This is said every single time when "JIT" is mentioned but I've never heard an argument how that might be possible. For all I know you'll have two problems (1) your heuristic should be so damn fast that it compensates for the runtime analysis time, this is non-trivial for JIT but trivial for AoT since runtime analysis cost is 0 (2) you need to tell us a story about how can this heuristic be so specialized that I cannot write my program, profile it on some training data (bunch of program inputs), profile and optimize (gcc and llvm can do this trivially). I never saw any code solving (1) or (2). Do we have any evidence JIT being faster than AoT? No, I see no such evidence. Even the most cutting edge JIT compilers like LuaJIT or JVM are lightyears behind gcc, llvm, rustc etc... Do we have any evidence we can perform more optimizations at runtime compared to compile-time, no I don't see any evidence. JIT was a nice, powerful, avant-garde idea that could change everything, but I don't think it turned out to be the superstar we all thought it'd be.
"Modern" CPUs achieve some of their speed by executing multiple instructions in parallel, using a pipeline: the first stage fetches an instruction from memory, hands it to the second stage that decodes it but while the decoding is taking place the first stage will have already started fetching the next instruction from memory.
Conditional jump instructions of course ruin everything, because you need to know the result of their evaluation, before you can decide which instruction is the "next" one.
"Modern" CPUs work around this by always assuming that the jump is never taken and then, if it turns out that the jump does get taken, rolling back the partial work that they did.
As it turns out the vast majority of conditional jumps in a program always go the same way, i.e. any given conditional jump is either always taken or never taken. If the compiler knew which way the condition went it would be possible to lay out the program in a way that jumps are almost never taken, for maximum performance.
A static compiler can't do this but with a JIT you can run the program in bytecode a bunch of times and then use the information you gathered to lay it out in the best way possible.
All that I've said is 100% true and empirically verifiable. The reason this didn't work out is that in the early-2000s all x86 CPU manufacturer started adding this specific optimization directly inside the CPU. They started keeping branch counters and using them to guess which way conditional jumps were more likely to go.

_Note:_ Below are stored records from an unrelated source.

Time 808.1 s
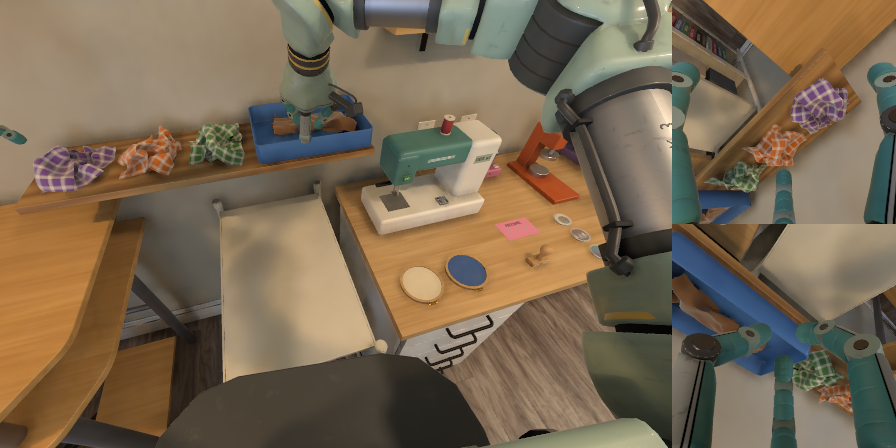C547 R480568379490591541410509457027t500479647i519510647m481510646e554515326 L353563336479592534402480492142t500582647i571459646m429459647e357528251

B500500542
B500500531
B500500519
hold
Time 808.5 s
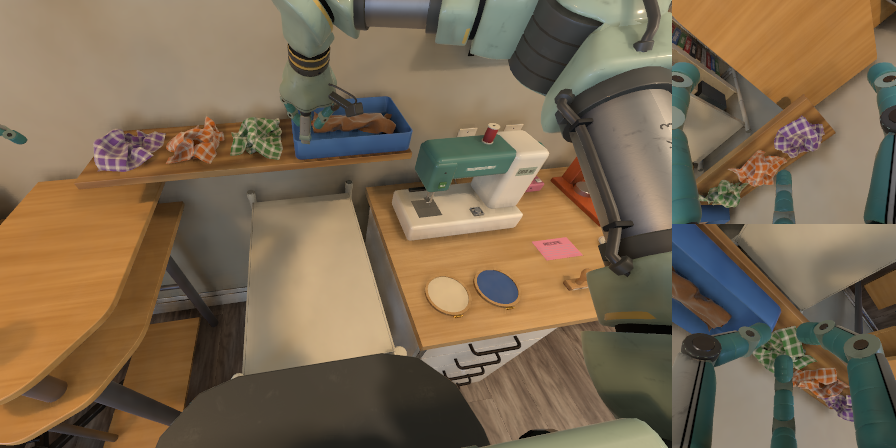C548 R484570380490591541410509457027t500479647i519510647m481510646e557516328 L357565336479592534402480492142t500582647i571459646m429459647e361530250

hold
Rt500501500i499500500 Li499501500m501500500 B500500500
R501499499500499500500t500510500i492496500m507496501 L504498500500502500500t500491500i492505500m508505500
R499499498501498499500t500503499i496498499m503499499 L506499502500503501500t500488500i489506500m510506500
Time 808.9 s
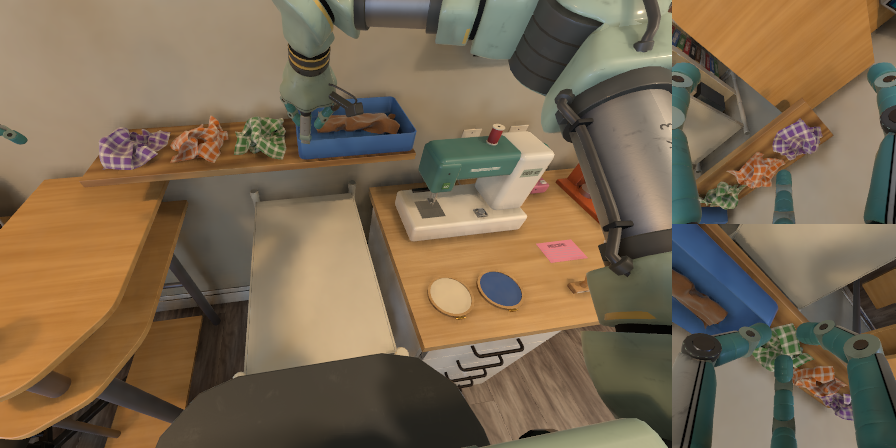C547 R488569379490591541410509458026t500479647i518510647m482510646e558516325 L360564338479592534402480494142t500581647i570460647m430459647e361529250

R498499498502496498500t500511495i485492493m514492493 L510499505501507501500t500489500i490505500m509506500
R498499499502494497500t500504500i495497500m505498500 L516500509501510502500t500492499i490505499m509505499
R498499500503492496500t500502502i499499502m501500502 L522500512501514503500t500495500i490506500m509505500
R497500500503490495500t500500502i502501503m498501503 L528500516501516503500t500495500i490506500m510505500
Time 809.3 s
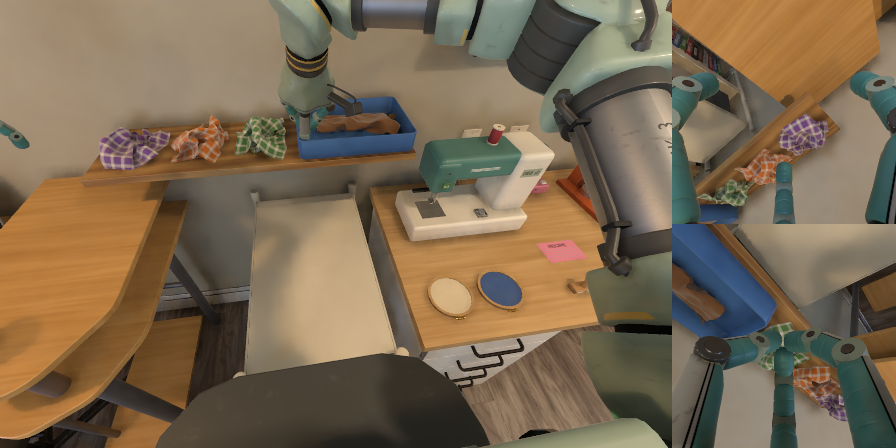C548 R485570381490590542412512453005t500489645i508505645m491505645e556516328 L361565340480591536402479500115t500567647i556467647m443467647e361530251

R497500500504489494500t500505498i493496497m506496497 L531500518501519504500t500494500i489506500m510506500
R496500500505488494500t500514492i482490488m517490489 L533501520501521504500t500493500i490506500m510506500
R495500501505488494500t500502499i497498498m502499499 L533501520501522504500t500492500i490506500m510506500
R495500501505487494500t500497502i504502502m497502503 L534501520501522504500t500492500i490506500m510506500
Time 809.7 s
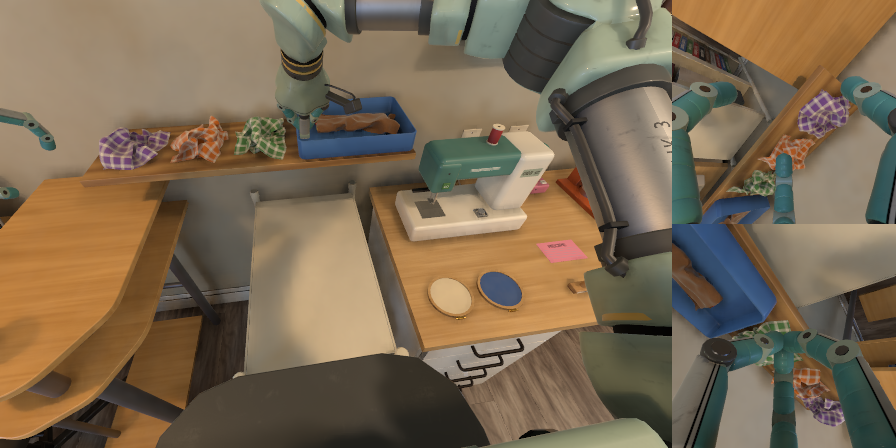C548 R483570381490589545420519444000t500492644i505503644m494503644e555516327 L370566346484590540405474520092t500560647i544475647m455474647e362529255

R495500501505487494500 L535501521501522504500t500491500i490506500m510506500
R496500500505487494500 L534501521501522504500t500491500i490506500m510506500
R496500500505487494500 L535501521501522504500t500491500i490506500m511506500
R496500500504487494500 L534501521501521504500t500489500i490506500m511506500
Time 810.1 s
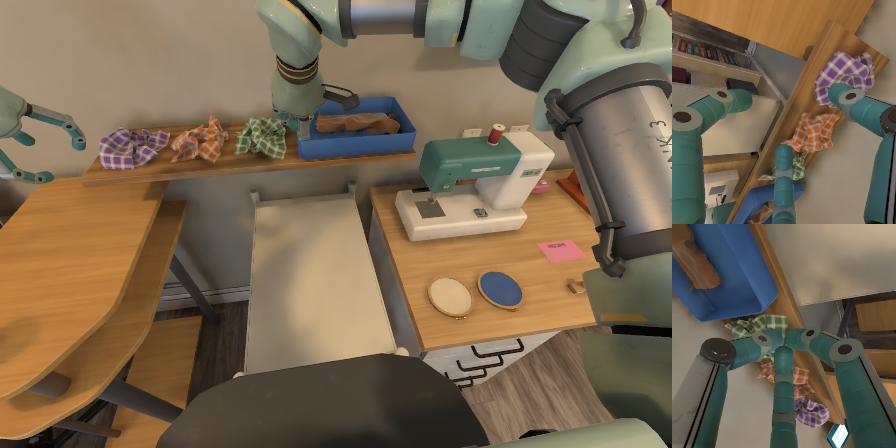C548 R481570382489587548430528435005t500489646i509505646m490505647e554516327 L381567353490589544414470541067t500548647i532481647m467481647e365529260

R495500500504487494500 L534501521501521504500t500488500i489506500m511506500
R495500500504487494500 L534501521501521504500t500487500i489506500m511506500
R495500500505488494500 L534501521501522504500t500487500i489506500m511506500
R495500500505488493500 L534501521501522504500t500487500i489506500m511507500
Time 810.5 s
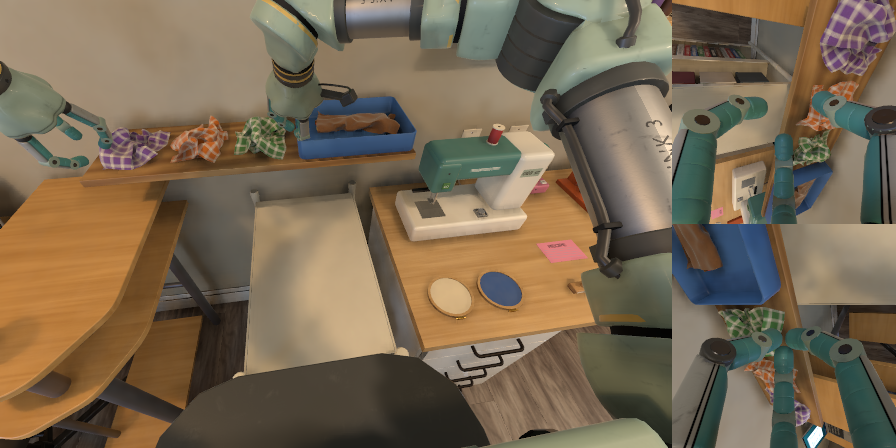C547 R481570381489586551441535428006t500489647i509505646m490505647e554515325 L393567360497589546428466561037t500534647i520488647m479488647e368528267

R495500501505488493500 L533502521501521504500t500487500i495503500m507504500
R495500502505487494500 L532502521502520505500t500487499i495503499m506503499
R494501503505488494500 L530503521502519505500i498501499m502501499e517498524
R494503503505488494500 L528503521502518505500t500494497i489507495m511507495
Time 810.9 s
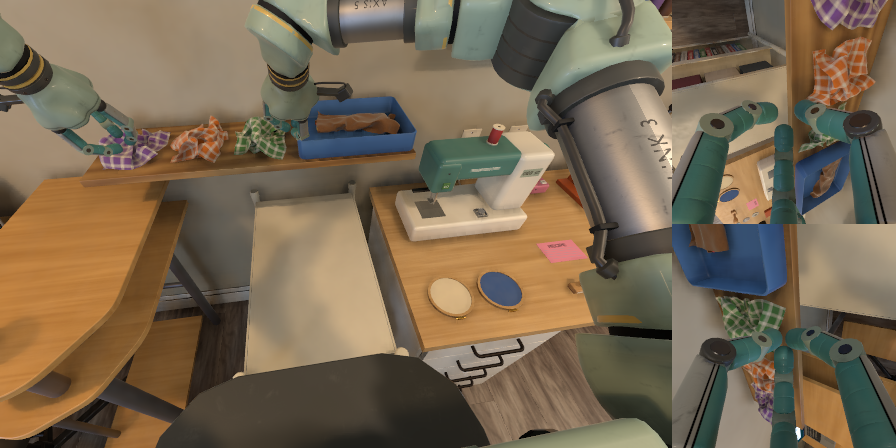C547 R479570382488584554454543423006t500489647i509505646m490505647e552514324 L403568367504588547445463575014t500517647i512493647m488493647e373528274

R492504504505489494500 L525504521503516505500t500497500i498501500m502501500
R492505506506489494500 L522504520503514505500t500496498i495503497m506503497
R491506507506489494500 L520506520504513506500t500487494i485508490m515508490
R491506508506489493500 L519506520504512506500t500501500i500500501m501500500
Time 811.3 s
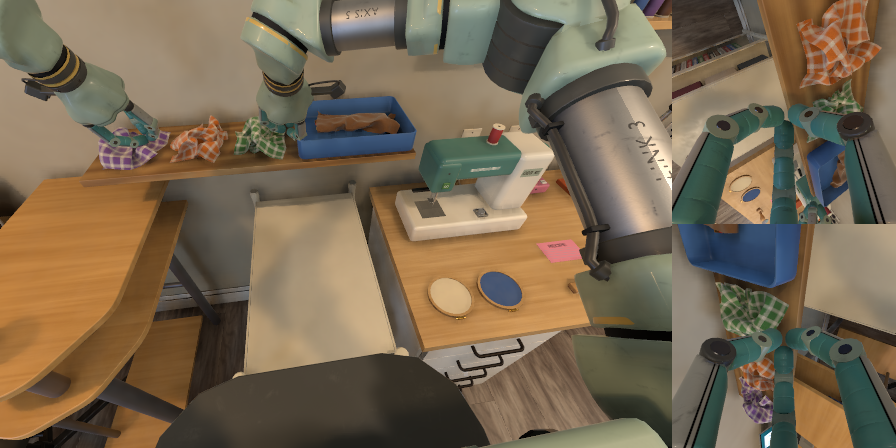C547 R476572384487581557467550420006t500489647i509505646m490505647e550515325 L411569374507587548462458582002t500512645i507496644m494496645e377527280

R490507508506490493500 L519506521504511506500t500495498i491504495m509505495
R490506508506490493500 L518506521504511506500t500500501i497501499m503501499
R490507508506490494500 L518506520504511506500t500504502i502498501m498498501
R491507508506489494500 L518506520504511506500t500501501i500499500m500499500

There's other optimizations that a JIT compiler can do and a static compiler can't, but the story is similar. Big x86 manufacturers can do almost anything a JIT compiler can do and that's why the technology is essentially obsolete.
There's still some value in distributing a single binary that executes at near-native speed everywhere, but that's basically it.
A JIT can do all the optimisations that a static compiler can, and then of top of that it can do additional optimisations that a static compiler can't.
If you run your trading app once a day, all day, and warm it up for an hour first, and want max speed, why do you care if it takes a few seconds to compile?
If you're running code all day long and profiling it dynamically the whole time, then you're going to pay for it. There is overhead to JIT, and there is overhead to profiling. There is no overhead for a statically compiled program, no matter how you profile it.
I still need evidence that my real time trading app running an entire gcc in it makes it faster. I have no problem with JIT in theory, everything you say makes sense. I've never seen this trend in practice though. Either the optimizations you're talking about can be utilized too rarely, or they are too complex that most JITs don't implement, or they're too expensive that it doesn't give any net gain.
Well, it doesn't actually make sense in theory. While JIT theoretically can profile a current run it also adds a JIT related runtime overhead. It needs to waste a lot of resources on both profiling and recompilation to make use of any new information. That's always going to be strictly slower than PGO techniques, with basically hand picked optimizations for each application and zero overhead.
Yes, that's strictly more information. You still better collect it quickly, as you are compiling your functions each time they run.
Besides, people rally don't like that warming-up period. But it's not the current bottleneck.
Anyway, JIT has a great potential. Just not for desktop software, or network services, or your trading app. It can be great for scientific computing, for example. But that's potential; currently it's not any good on practice.
Well, Android team decided that AOT introduced in Android 5 was a mistake and they went back to a mix of first level interpreter handwritten in Assembly => JIT + PGO => AOT + PGO(taken from JIT) when idle.
Also the large majority of modern Windows software is actually written in .NET, with small C++ pieces.
It's true that AOT compilers can get most of the benefits of JIT compilers by leveraging profile guided and link-time optimization. In principle, we could get rid of shared libraries, ship LLVM bitcode instead and statically compile everything, enabling cross-library optimizations - but so far, we tend to not do that...